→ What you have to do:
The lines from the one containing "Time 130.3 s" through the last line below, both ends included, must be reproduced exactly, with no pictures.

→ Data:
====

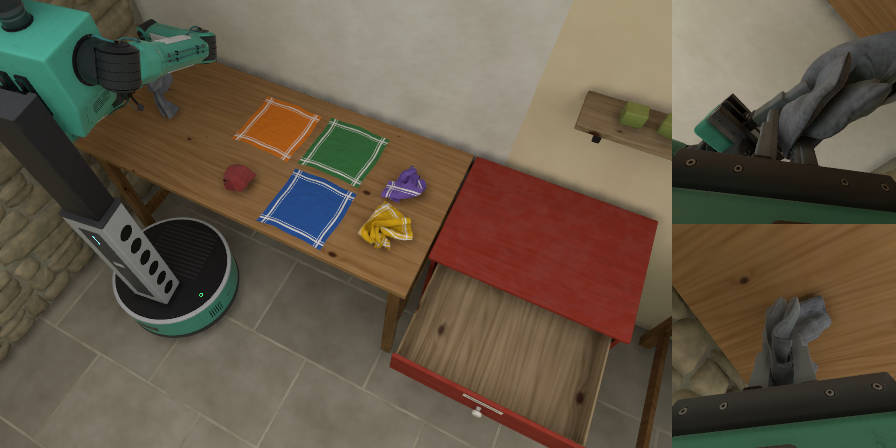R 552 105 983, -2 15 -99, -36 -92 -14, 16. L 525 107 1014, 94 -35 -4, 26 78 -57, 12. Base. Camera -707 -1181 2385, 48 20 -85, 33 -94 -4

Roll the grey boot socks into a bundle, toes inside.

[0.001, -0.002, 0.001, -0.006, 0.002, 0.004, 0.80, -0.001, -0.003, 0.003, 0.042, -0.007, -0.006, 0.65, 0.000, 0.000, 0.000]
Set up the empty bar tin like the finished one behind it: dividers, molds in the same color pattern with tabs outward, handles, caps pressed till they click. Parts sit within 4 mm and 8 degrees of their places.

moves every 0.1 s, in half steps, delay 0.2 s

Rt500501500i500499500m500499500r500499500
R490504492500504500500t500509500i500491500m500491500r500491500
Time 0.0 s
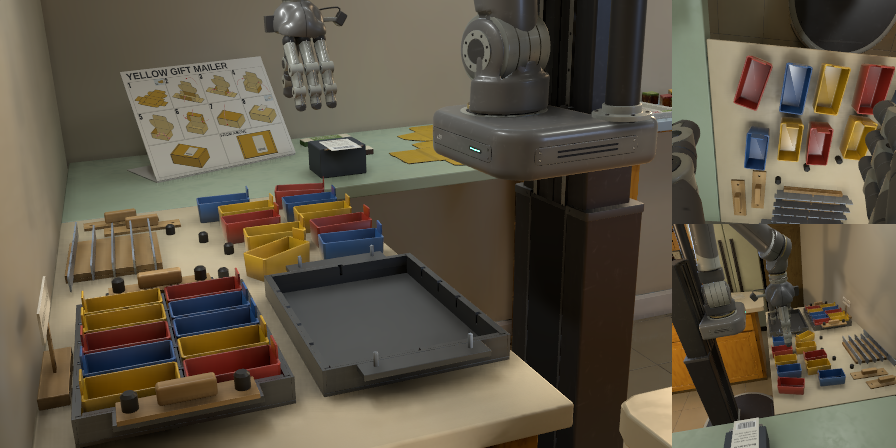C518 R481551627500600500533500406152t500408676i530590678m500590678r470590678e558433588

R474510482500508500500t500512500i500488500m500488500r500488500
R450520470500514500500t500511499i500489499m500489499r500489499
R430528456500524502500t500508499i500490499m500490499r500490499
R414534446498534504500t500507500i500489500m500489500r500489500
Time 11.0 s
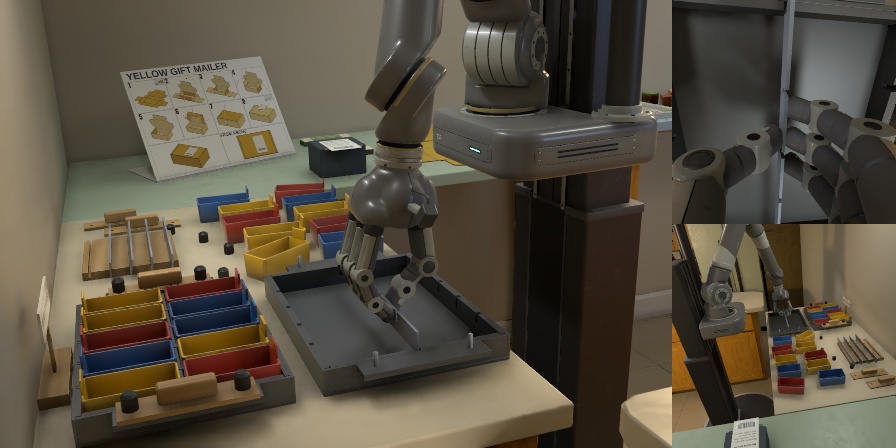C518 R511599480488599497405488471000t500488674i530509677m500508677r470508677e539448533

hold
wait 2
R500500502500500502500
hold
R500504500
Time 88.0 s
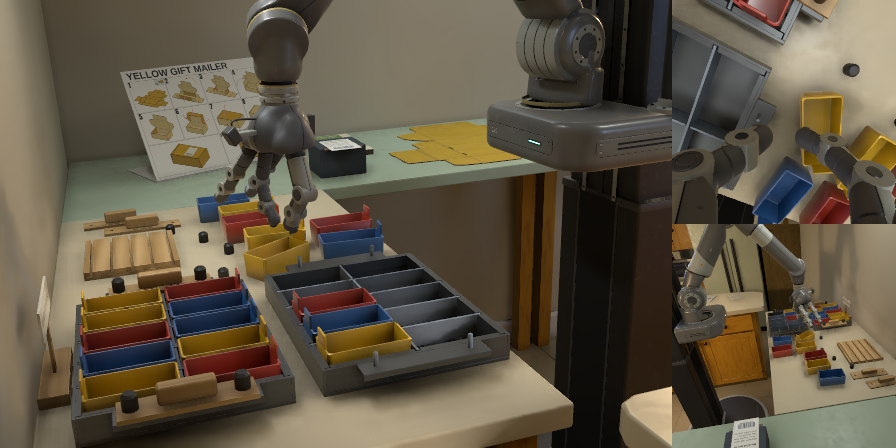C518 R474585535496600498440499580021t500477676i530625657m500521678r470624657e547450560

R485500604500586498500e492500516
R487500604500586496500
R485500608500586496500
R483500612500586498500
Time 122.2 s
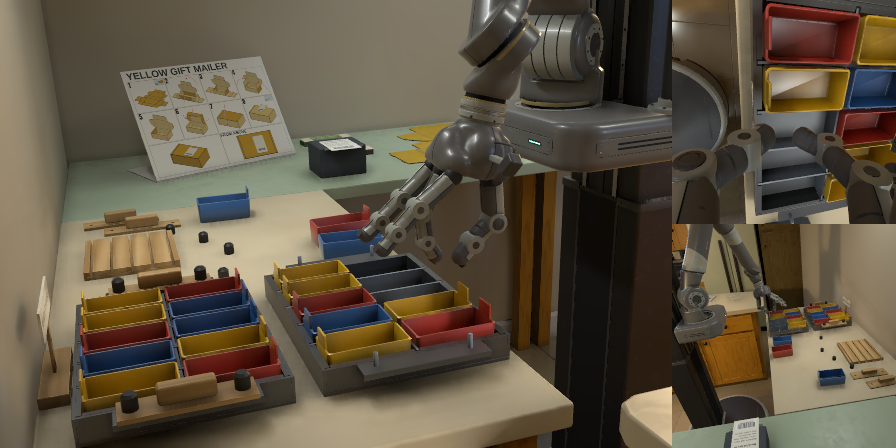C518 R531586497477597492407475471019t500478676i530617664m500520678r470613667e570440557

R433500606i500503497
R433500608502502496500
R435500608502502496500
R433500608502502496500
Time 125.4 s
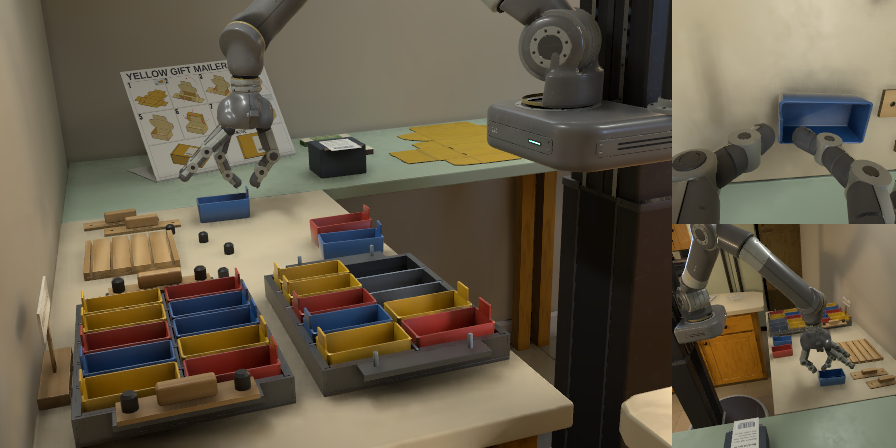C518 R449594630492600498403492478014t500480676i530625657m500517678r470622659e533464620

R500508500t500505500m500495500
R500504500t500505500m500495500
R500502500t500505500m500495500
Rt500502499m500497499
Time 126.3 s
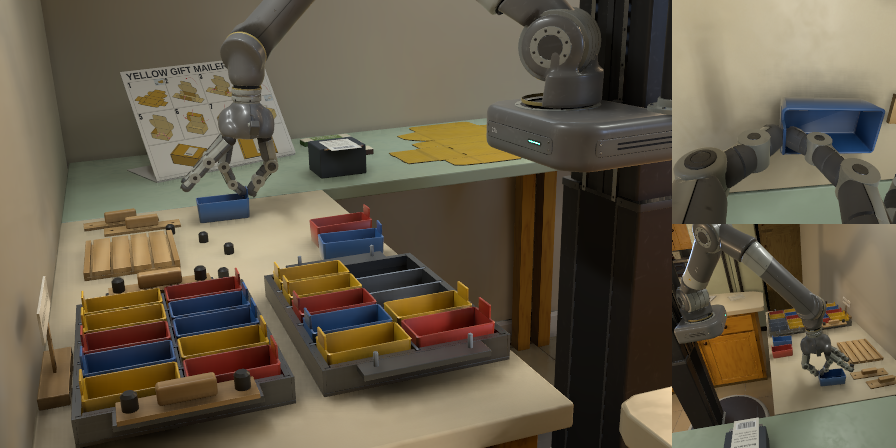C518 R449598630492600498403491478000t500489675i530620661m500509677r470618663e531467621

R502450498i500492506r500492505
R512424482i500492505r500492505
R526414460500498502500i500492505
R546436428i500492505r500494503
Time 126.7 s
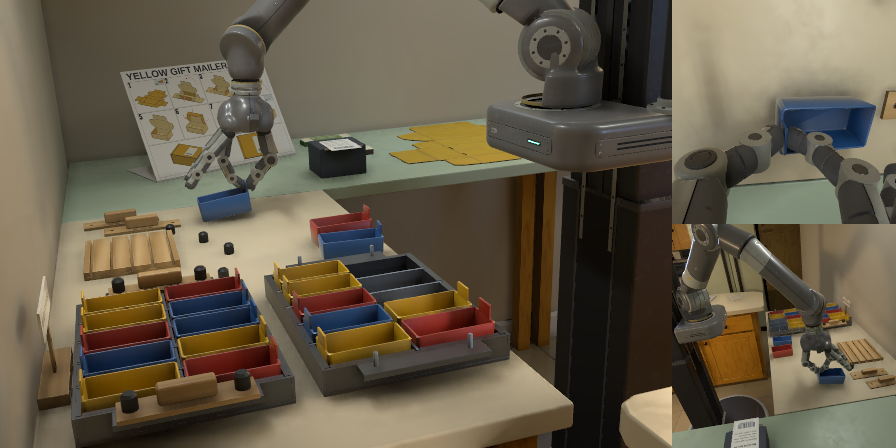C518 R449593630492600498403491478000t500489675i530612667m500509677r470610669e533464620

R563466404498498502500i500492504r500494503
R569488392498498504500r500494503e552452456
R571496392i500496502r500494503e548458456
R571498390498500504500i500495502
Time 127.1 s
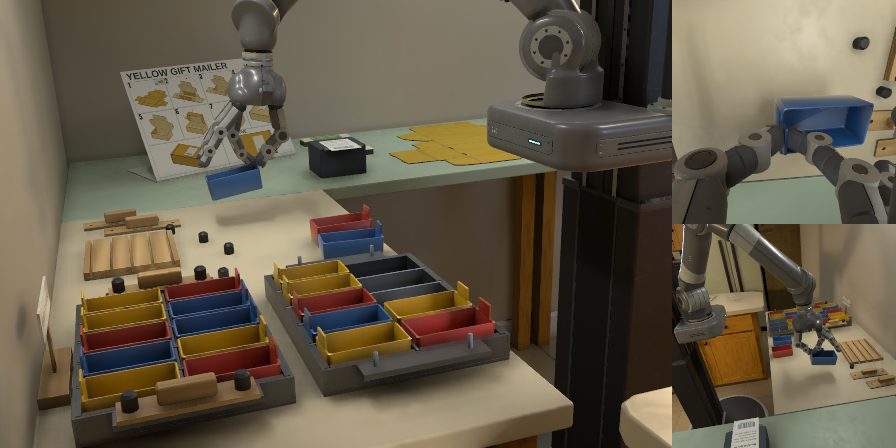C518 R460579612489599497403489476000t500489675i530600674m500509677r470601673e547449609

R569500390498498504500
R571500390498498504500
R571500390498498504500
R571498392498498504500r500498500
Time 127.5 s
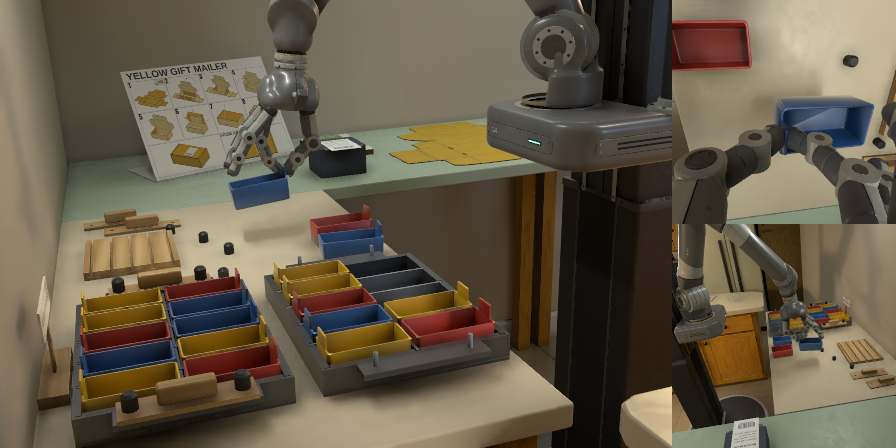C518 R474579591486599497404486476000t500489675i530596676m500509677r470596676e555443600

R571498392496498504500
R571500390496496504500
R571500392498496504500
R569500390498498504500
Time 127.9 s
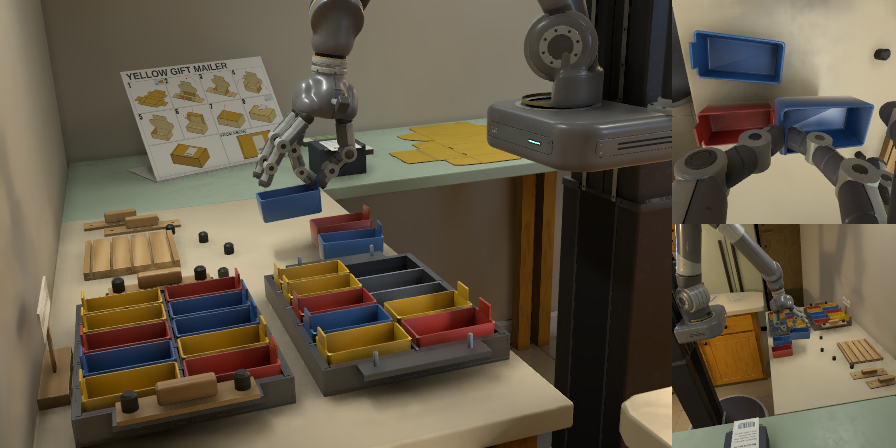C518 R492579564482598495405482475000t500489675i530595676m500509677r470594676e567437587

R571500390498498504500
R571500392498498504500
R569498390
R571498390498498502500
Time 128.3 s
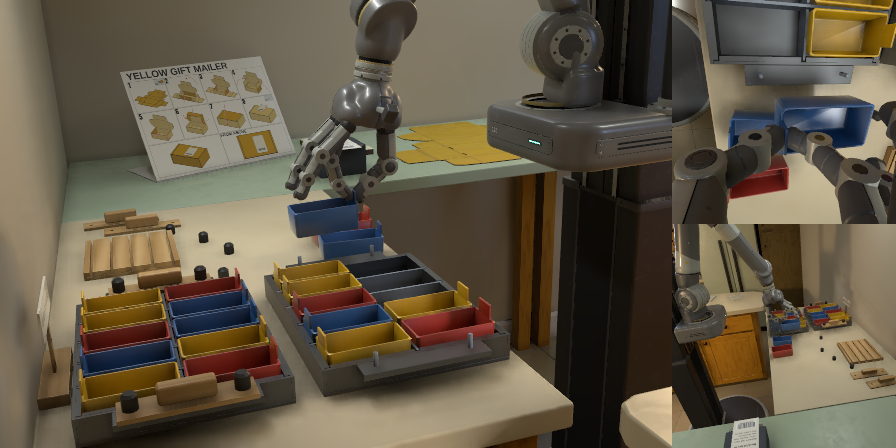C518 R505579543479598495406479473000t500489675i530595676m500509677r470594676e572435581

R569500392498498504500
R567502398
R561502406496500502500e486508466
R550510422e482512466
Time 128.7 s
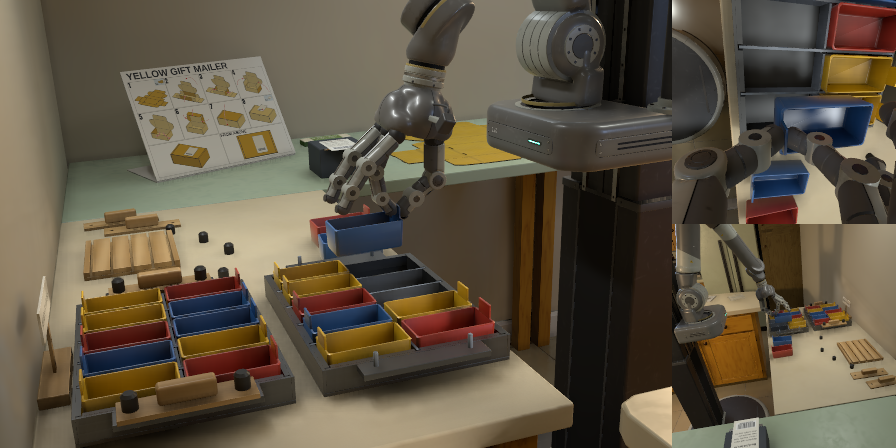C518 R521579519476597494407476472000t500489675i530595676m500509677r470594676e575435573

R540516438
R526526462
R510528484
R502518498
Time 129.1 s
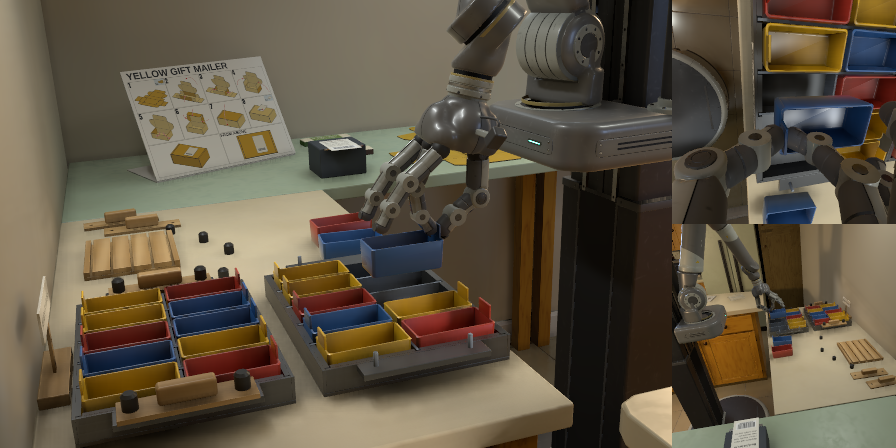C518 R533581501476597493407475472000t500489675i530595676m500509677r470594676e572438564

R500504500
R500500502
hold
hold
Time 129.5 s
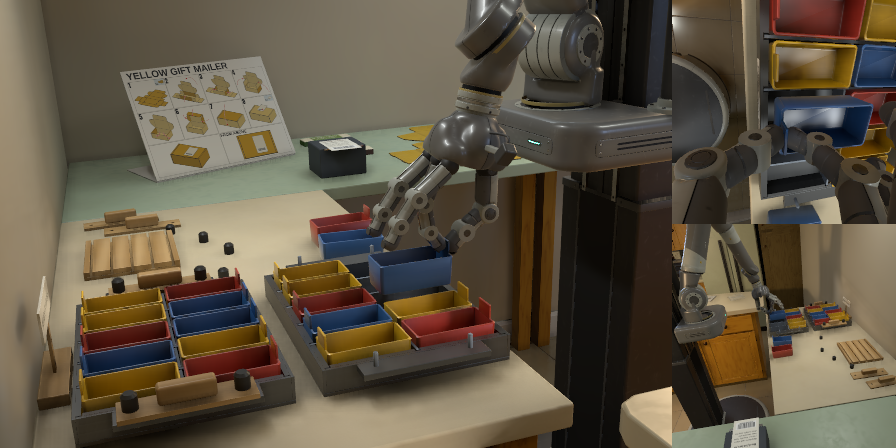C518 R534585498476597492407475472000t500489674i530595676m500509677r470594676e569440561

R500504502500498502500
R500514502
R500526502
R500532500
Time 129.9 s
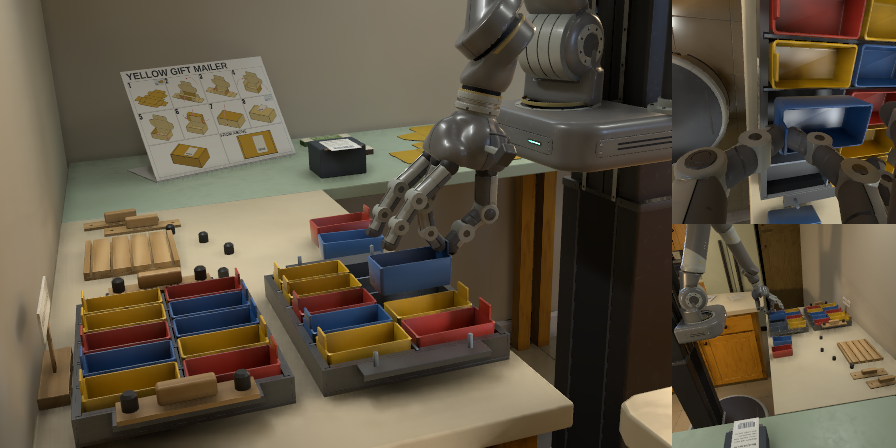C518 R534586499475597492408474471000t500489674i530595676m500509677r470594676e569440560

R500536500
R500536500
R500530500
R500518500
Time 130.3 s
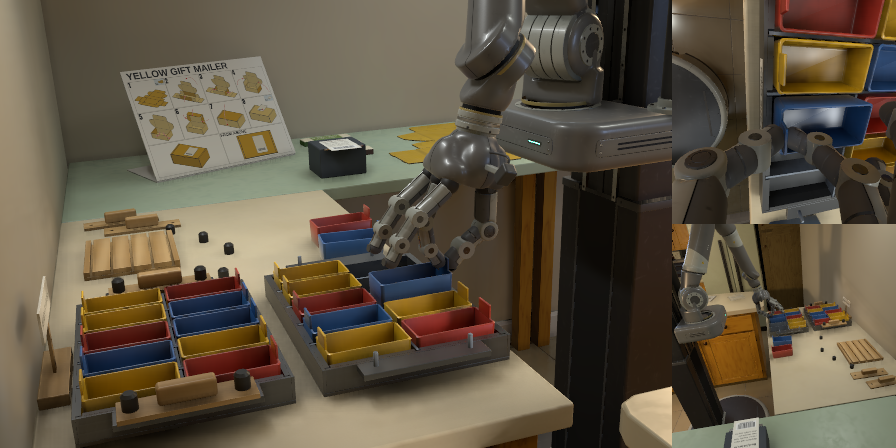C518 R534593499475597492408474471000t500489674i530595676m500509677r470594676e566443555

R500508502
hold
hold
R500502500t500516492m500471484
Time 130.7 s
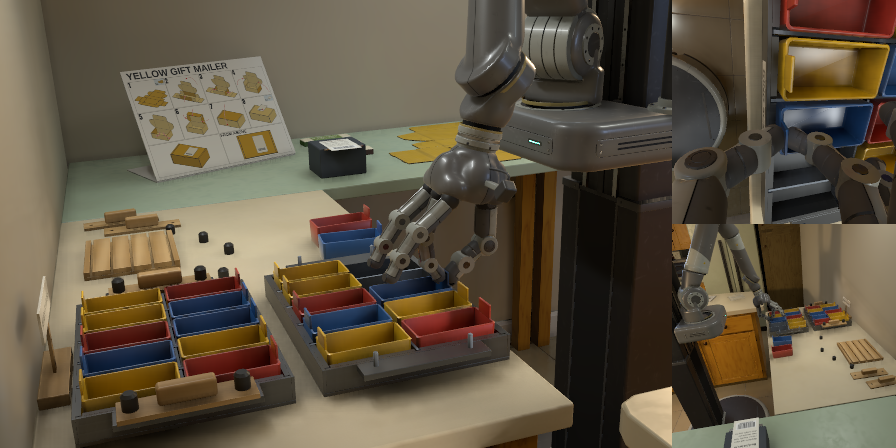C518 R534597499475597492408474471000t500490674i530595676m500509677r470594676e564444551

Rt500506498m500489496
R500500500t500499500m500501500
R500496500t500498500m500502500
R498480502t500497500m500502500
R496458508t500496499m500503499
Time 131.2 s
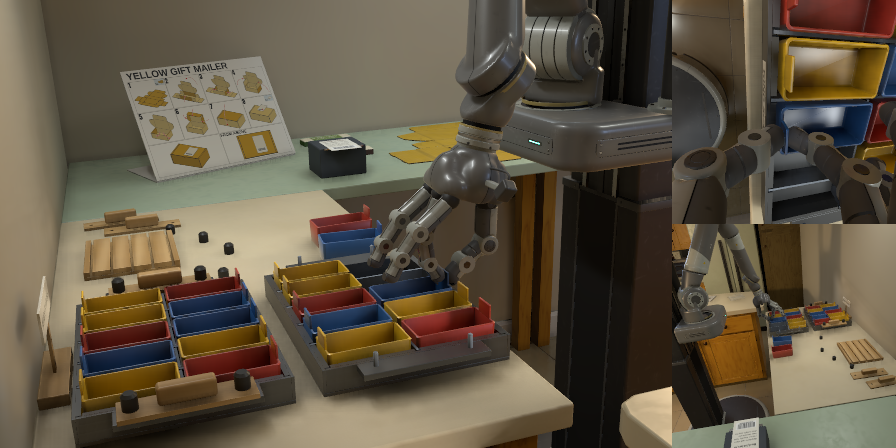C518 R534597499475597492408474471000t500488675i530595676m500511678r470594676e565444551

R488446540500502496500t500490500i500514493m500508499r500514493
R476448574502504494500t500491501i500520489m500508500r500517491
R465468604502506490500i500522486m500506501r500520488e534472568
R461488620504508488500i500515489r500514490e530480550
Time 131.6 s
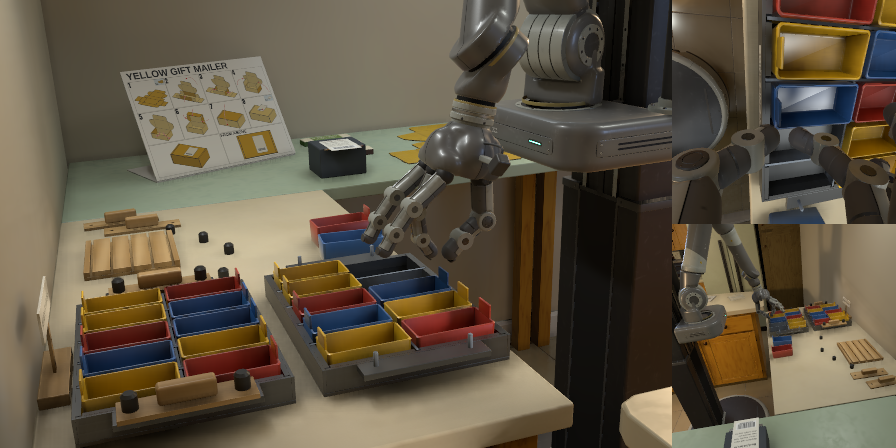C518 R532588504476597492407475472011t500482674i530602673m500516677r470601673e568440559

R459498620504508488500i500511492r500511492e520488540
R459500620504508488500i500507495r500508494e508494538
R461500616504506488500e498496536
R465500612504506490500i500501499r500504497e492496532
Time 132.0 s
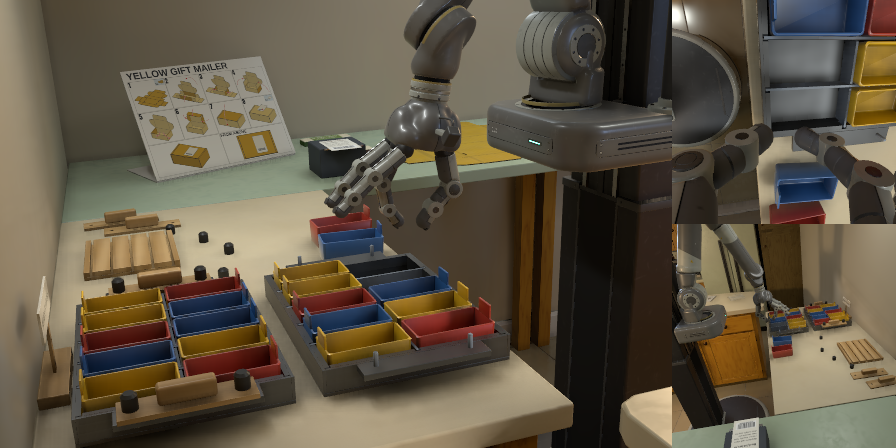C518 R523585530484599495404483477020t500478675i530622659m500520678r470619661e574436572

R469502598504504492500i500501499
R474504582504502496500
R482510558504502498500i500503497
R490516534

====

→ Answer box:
Time 130.3 s
C518 R534593499475597492408474471000t500489674i530595676m500509677r470594676e566443555

R500508502
hold
hold
R500502500t500516492m500471484
Time 130.7 s
C518 R534597499475597492408474471000t500490674i530595676m500509677r470594676e564444551

Rt500506498m500489496
R500500500t500499500m500501500
R500496500t500498500m500502500
R498480502t500497500m500502500
R496458508t500496499m500503499
Time 131.2 s
C518 R534597499475597492408474471000t500488675i530595676m500511678r470594676e565444551

R488446540500502496500t500490500i500514493m500508499r500514493
R476448574502504494500t500491501i500520489m500508500r500517491
R465468604502506490500i500522486m500506501r500520488e534472568
R461488620504508488500i500515489r500514490e530480550
Time 131.6 s
C518 R532588504476597492407475472011t500482674i530602673m500516677r470601673e568440559

R459498620504508488500i500511492r500511492e520488540
R459500620504508488500i500507495r500508494e508494538
R461500616504506488500e498496536
R465500612504506490500i500501499r500504497e492496532
Time 132.0 s
C518 R523585530484599495404483477020t500478675i530622659m500520678r470619661e574436572

R469502598504504492500i500501499
R474504582504502496500
R482510558504502498500i500503497
R490516534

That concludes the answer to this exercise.